Hopewell Crossroads, Also Known as Green Spring

Hopewell Crossroads (or Greenspring) was located in eastern Harford County between Churchville and Havre de Grace. Its original trustees were Edward Waxwood, Charles Garrett, Henry Hilton, and John B. Giles. The school was first started in June 1865, with the support of the Pennsylvania Freedmen’s Relief Association. For it first three years the school was evidently not held in a schoolhouse. Like many early freedmen’s schools, classes were probably held in a church.

Hopewell first appears in Freedmen’s Bureau records in a report of Maryland schools for December 1866. That month there were 25 students (18 boys and 7 girls). The names of the teachers during this early period have not been determined. This and later reports from this period confirm that the teacher or teachers were African American.

By the beginning of 1868 efforts were underway to create a dedicated school building at Hopewell Crossroads. In January, trustee Edward Waxwood, now also chairman of the building committee, corresponded with the Freedmen’s Bureau regarding materials to construct a schoolhouse. By early May, a full complement of lumber, windows, plastering materials, and other supplies had been furnished by the Bureau.

In November 1868, the building was complete and furnished enough for classes to begin. That month, teacher Maggie H. Jaques began work as the first teacher at Hopewell Crossroads. Jaques, like the two teachers that would follow her at Hopewell, was supported by the Baltimore Association. She reported having 25 students in November, which dwindled to 13 the following month. Rosie Sythe replaced Maggie H. Jaques in January 1869, teaching until the close of the school year in June. Her class size in January was 45, which gradually fell to 14 students at the end of her tenure. Maggie H. Jaques returned to Hopewell to teach that fall. Classes sizes during that term averaged in the twenties. The spring term of 1870 was taught by Henrietta Gilmore. Her last monthly report dates to May 1870, when she had 31 enrolled students.

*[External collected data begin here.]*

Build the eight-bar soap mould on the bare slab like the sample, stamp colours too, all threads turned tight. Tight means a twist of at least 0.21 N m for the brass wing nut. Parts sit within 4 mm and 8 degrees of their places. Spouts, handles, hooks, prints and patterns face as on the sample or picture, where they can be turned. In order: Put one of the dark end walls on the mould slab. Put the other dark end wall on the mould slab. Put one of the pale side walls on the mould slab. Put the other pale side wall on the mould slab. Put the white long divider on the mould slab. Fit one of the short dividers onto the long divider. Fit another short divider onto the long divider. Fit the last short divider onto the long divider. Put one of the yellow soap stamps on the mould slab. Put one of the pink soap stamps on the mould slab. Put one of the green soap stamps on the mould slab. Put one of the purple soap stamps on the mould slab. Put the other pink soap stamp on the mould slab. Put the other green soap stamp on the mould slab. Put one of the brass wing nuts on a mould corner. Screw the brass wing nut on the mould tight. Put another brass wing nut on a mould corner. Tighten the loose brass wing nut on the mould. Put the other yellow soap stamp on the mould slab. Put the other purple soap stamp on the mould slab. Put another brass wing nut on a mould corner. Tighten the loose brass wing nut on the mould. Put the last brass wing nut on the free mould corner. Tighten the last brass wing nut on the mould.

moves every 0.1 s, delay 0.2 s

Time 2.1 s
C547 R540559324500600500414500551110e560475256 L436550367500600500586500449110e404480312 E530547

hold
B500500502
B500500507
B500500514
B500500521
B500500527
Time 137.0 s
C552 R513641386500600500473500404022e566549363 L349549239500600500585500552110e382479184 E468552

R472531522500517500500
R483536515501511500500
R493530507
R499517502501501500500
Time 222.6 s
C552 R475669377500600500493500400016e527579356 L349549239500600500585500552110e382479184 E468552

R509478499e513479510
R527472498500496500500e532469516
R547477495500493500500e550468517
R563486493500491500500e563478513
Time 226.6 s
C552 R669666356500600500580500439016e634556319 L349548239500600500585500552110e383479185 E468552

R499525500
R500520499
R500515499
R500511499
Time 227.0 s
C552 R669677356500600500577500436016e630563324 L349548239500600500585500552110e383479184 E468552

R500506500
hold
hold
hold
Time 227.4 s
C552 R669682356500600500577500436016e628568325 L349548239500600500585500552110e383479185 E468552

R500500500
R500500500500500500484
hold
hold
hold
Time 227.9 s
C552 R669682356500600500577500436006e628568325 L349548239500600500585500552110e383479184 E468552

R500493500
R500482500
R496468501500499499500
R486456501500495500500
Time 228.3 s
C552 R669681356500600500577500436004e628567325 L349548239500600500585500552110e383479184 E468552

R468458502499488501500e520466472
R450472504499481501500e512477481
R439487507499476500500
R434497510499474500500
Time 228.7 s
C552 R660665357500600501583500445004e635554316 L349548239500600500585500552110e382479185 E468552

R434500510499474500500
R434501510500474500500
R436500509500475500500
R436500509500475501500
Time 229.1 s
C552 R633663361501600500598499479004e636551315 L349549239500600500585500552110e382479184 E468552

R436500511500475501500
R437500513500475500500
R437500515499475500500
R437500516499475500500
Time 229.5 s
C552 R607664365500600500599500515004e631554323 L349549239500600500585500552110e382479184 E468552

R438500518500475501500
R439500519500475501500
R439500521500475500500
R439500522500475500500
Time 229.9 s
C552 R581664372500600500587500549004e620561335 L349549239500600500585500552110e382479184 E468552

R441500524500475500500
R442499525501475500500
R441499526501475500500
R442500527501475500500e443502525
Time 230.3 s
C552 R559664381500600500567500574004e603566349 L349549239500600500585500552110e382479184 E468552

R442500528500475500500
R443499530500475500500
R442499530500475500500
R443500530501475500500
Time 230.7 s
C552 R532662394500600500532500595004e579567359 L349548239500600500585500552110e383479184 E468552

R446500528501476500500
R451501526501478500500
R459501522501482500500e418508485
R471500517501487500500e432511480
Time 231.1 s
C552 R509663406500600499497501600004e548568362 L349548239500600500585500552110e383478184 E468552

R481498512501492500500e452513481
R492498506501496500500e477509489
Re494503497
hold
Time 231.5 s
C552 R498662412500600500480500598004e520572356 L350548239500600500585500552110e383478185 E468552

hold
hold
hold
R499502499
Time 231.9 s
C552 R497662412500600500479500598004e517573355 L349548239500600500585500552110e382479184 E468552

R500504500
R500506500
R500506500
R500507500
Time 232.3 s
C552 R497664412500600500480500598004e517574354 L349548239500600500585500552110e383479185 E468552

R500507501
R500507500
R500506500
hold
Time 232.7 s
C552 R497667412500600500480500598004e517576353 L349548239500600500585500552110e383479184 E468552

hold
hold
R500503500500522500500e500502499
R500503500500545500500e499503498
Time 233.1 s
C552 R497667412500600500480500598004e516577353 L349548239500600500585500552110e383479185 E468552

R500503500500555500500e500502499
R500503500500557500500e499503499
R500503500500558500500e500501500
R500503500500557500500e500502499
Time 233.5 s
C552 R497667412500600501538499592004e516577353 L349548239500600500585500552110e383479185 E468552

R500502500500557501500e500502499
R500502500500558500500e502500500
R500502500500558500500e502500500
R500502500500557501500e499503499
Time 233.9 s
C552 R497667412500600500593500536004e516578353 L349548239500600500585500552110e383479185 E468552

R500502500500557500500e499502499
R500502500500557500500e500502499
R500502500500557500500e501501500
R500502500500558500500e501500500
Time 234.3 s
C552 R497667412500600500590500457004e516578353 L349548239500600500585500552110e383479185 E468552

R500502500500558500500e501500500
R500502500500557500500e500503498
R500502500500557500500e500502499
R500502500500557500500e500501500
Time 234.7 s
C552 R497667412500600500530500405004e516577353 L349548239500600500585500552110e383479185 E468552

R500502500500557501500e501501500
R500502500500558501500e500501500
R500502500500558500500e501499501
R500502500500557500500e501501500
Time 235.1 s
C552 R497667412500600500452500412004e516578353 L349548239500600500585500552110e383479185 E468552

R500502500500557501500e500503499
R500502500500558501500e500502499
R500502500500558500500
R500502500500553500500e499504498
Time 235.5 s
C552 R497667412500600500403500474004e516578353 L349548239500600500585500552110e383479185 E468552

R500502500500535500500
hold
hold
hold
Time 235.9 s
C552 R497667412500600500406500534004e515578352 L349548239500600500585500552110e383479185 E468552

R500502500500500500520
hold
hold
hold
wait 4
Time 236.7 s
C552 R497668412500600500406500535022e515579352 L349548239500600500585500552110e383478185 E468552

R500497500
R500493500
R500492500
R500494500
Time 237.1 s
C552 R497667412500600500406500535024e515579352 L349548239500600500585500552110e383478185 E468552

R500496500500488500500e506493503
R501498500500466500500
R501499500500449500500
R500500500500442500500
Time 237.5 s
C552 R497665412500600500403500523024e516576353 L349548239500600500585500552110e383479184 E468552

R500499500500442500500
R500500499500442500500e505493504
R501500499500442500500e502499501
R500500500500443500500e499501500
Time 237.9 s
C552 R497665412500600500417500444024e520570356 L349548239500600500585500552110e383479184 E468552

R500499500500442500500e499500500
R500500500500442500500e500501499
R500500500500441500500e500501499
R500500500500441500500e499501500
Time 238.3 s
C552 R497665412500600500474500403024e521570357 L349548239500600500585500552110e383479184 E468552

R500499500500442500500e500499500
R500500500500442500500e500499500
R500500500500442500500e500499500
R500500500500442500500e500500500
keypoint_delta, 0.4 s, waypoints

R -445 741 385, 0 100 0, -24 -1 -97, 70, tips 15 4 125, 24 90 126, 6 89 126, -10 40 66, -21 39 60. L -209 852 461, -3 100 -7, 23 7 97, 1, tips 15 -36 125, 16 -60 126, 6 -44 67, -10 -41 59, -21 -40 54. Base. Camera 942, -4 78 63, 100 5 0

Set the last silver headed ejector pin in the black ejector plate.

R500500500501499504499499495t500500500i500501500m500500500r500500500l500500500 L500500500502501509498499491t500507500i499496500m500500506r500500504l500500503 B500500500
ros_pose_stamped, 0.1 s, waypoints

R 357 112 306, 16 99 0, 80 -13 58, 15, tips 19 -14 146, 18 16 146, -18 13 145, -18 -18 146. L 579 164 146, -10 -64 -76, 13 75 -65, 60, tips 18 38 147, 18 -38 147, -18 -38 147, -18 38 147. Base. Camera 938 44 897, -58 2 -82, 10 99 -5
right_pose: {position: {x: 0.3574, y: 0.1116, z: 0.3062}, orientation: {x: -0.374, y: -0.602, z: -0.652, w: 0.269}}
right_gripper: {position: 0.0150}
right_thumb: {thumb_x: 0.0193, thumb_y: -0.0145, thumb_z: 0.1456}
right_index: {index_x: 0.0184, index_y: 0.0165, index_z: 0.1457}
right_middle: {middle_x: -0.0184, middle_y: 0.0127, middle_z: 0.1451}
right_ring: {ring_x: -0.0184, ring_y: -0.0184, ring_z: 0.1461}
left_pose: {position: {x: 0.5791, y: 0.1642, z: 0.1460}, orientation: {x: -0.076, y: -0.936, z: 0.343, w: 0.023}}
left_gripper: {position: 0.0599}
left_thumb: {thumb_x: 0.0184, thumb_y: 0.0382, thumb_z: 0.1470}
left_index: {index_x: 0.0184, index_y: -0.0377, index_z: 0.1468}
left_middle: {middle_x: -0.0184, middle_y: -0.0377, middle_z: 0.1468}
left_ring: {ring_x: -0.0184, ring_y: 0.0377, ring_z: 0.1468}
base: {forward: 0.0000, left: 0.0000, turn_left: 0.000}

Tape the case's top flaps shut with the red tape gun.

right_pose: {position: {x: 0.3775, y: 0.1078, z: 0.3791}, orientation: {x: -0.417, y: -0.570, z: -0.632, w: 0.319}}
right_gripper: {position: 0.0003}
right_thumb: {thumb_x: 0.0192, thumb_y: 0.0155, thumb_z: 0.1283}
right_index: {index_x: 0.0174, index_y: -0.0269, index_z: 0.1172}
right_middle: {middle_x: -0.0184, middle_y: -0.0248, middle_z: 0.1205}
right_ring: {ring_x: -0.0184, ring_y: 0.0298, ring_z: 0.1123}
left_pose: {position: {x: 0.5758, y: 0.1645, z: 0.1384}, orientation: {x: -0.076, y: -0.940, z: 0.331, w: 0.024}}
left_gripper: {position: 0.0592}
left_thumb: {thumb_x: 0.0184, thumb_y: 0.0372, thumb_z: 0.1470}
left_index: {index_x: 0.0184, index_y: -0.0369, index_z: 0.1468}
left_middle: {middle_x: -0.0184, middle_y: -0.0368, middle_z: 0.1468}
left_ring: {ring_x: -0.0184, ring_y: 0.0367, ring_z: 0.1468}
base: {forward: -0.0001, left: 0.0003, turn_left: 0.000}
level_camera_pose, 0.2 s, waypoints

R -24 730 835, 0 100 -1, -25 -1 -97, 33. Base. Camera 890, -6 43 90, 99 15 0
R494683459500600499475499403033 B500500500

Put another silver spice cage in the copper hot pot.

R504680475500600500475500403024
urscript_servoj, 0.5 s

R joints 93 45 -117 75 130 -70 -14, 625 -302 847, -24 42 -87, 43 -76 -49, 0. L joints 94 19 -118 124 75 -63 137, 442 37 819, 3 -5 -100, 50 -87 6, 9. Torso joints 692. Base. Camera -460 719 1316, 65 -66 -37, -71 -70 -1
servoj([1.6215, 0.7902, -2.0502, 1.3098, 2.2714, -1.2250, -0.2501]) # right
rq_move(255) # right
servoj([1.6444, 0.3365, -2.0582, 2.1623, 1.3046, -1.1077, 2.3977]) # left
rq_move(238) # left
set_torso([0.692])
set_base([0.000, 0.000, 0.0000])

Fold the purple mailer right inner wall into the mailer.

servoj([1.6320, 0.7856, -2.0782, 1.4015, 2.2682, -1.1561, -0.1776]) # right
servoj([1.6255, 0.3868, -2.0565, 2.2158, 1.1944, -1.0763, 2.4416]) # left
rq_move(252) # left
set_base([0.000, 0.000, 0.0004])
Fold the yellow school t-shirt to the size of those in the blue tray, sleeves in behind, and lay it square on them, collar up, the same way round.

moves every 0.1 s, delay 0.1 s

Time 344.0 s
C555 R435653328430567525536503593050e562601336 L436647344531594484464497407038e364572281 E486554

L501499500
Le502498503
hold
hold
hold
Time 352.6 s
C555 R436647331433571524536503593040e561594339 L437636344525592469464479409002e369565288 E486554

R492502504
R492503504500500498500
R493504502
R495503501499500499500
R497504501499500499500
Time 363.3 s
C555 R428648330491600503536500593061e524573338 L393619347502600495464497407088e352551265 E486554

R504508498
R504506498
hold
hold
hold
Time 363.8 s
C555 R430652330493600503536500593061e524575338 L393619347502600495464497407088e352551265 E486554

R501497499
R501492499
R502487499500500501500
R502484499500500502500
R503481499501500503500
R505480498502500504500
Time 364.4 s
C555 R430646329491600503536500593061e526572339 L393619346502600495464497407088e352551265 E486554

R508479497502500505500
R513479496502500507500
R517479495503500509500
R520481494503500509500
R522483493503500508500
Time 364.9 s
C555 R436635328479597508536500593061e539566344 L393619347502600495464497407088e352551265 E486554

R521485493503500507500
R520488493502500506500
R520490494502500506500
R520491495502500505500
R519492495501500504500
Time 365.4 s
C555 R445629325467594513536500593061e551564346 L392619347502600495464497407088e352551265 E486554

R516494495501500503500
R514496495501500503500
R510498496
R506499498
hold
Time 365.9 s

With the dissolution of the Baltimore Association shortly afterward, Henrietta Gilmore left the school. In July 1870, trustee George Washington wrote to Freedmen’s Bureau education superintendent W. L. Van Derlip. He hoped that the Bureau would continue their school under its direct management, preferably with Henrietta Gilmore returning as teacher. It is unclear whether steps were taken to renew her services. Washington’s letter also reveals that the school had no desks, which he told Van Derlip the trustees would obtain if Gilmore returned.

The school at Hopewell Crossroads continued into the twentieth century. It was burned in 1926, possibly by the Ku Klux Klan, and never rebuilt.[1]

By James Schruefer

[1] Doug Washburn, “The Colored Schools of Harford County: Separate but Equal? Part 1,” Harford Historical Bulletin 101 (Summer/Fall 2005): 12.